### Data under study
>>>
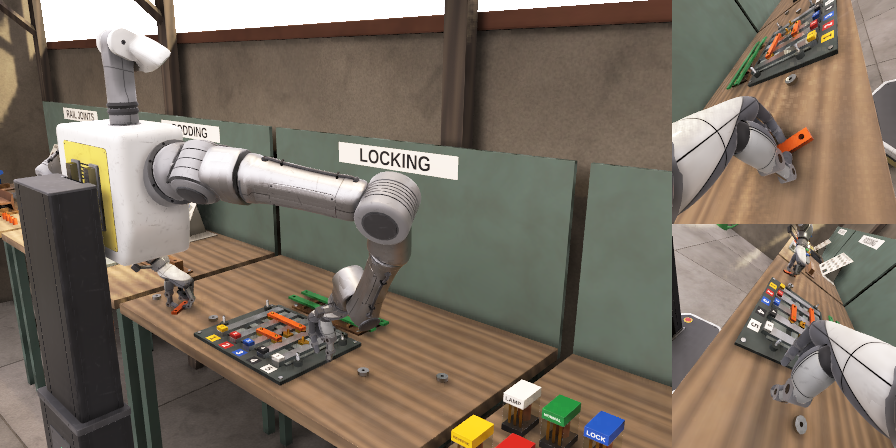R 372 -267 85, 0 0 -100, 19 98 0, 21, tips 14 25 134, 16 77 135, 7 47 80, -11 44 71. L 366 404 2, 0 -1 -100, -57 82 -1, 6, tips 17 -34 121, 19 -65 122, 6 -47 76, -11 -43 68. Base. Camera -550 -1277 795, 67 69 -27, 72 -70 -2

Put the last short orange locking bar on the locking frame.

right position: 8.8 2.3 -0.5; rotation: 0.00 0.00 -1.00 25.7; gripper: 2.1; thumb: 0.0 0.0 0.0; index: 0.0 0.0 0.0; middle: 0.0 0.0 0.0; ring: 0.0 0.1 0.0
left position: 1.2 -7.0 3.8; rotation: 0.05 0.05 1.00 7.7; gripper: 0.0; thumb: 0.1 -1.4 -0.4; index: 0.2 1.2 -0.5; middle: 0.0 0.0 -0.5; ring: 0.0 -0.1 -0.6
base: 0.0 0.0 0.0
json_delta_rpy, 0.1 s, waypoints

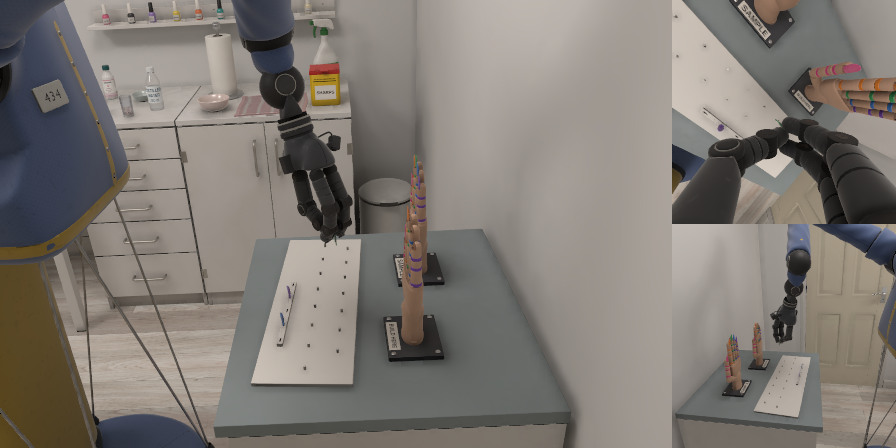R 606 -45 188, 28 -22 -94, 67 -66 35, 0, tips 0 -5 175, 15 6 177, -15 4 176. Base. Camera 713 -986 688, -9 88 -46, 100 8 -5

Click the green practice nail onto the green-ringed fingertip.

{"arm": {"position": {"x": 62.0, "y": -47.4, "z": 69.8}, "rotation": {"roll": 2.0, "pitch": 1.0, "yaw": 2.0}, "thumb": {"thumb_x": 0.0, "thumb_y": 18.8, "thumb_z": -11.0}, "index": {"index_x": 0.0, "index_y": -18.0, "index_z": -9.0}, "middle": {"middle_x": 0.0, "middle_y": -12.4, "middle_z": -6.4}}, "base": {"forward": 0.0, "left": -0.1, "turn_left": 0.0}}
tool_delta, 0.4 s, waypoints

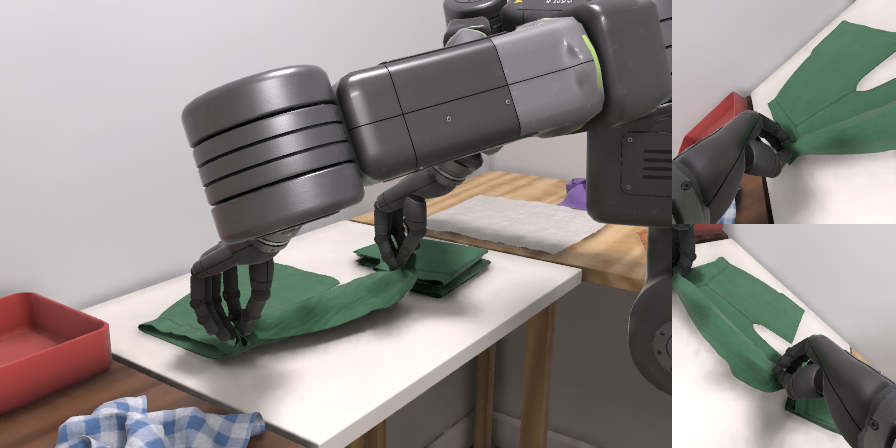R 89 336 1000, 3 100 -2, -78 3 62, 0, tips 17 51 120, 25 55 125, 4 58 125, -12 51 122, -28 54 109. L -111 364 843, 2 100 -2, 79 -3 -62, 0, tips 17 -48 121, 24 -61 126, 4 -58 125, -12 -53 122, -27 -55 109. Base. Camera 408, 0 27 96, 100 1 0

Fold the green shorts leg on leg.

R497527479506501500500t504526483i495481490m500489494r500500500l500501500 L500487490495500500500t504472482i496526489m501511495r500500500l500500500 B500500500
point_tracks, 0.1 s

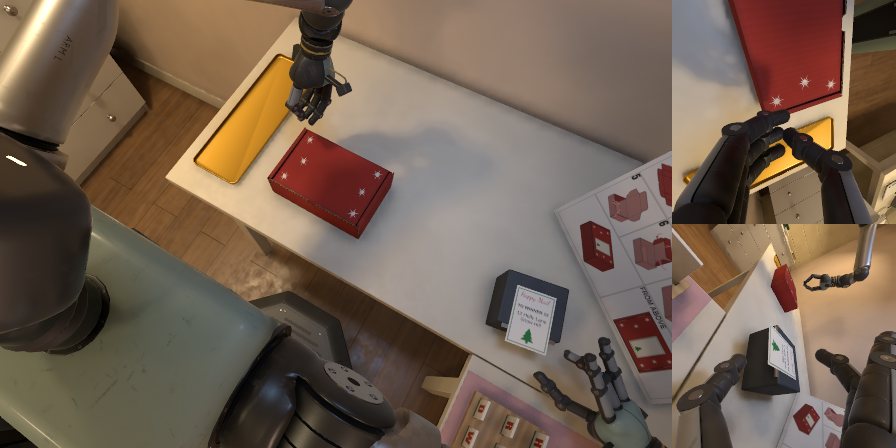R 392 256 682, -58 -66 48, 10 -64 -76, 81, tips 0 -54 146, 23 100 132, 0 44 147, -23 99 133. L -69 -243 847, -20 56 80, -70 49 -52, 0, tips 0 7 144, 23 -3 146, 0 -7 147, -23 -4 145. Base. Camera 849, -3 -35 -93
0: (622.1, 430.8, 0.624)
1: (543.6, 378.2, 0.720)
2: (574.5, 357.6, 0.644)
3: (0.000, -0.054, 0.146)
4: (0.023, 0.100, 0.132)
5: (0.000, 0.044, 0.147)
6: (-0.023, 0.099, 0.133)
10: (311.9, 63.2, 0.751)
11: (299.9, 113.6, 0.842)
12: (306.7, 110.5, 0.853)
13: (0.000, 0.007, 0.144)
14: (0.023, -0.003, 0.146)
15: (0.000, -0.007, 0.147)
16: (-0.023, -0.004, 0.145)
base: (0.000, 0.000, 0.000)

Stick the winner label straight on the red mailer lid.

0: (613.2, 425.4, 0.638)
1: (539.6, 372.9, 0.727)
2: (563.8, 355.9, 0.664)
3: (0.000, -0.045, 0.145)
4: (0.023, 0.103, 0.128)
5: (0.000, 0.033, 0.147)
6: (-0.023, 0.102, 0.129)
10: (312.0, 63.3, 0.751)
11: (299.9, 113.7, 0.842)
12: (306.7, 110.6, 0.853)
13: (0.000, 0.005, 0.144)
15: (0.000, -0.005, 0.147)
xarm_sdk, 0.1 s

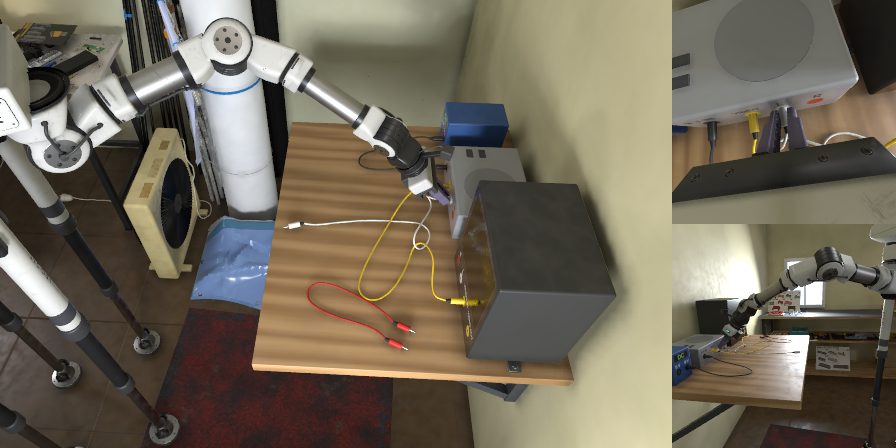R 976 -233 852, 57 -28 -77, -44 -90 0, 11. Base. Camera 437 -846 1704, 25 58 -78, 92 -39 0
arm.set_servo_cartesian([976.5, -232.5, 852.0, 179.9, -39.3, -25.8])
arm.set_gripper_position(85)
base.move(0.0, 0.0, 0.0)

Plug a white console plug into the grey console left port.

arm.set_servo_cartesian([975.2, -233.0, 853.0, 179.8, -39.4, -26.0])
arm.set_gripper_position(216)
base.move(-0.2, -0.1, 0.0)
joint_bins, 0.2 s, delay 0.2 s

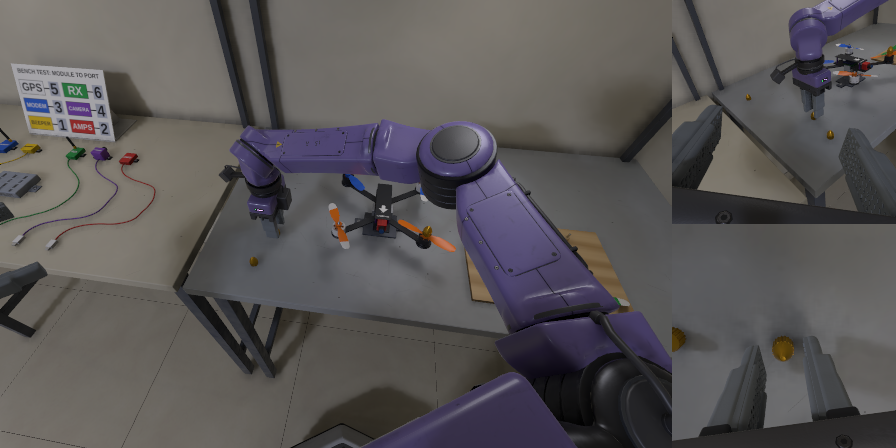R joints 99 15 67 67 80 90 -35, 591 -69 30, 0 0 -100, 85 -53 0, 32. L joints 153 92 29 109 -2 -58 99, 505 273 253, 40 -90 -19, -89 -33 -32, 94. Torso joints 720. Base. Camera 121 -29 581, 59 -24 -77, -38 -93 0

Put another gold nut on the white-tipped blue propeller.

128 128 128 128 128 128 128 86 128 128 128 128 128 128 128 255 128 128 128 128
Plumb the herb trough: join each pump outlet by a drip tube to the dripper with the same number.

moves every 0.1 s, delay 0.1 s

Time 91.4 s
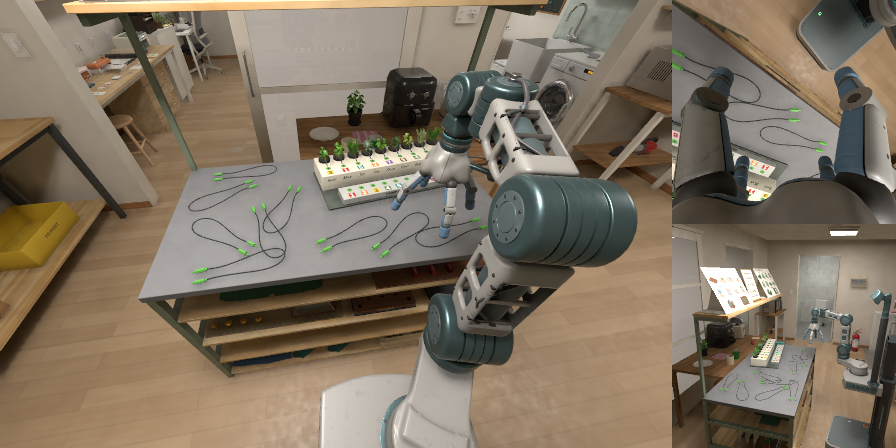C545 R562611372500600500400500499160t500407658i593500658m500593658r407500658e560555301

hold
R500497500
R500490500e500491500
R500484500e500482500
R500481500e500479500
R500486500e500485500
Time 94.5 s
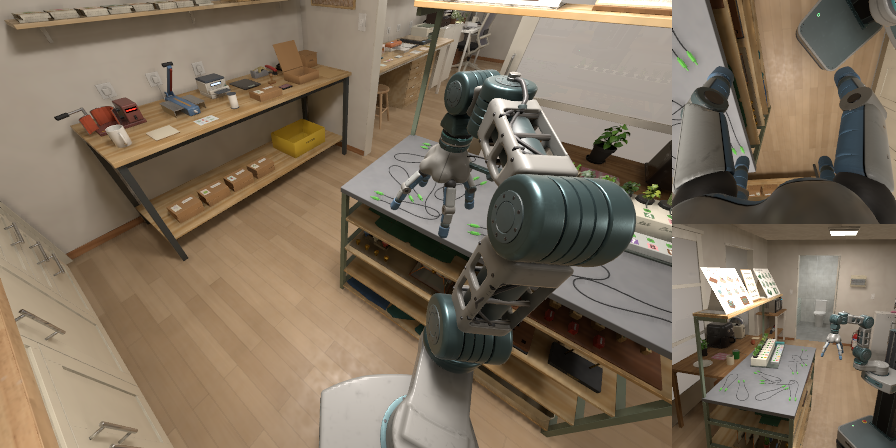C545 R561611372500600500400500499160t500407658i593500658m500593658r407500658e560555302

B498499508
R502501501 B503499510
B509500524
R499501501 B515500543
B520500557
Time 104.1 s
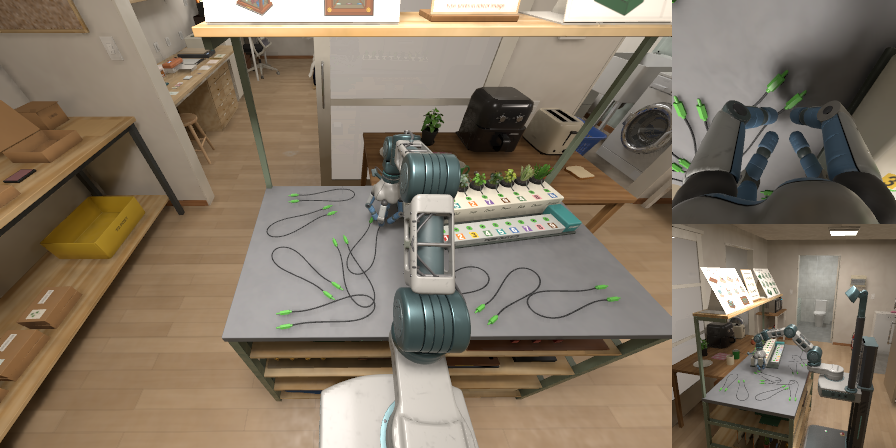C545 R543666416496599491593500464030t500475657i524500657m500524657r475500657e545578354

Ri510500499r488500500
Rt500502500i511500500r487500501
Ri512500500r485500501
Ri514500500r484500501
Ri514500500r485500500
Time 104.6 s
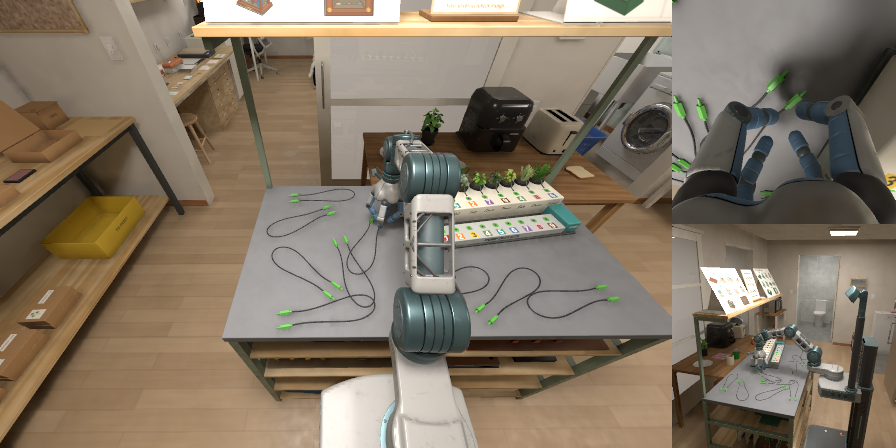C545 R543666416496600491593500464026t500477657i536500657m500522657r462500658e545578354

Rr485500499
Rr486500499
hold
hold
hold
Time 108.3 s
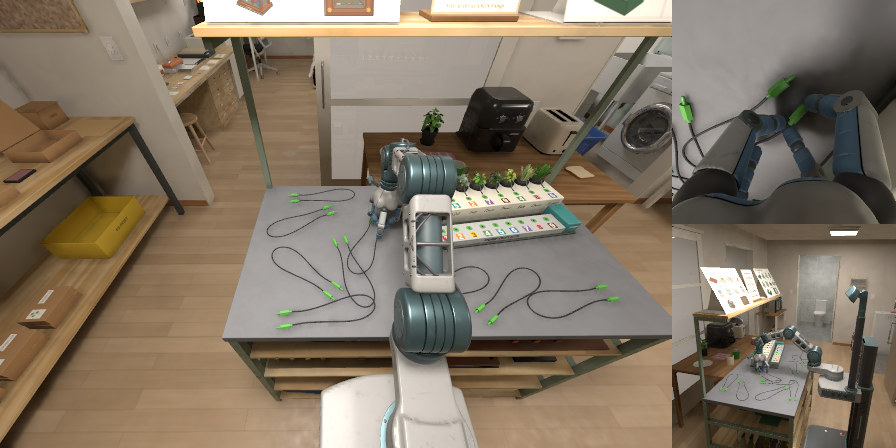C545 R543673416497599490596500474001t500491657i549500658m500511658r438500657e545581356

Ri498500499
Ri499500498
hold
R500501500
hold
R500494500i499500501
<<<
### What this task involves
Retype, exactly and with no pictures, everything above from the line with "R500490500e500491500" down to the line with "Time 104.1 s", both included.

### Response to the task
R500490500e500491500
R500484500e500482500
R500481500e500479500
R500486500e500485500
Time 94.5 s
C545 R561611372500600500400500499160t500407658i593500658m500593658r407500658e560555302

B498499508
R502501501 B503499510
B509500524
R499501501 B515500543
B520500557
Time 104.1 s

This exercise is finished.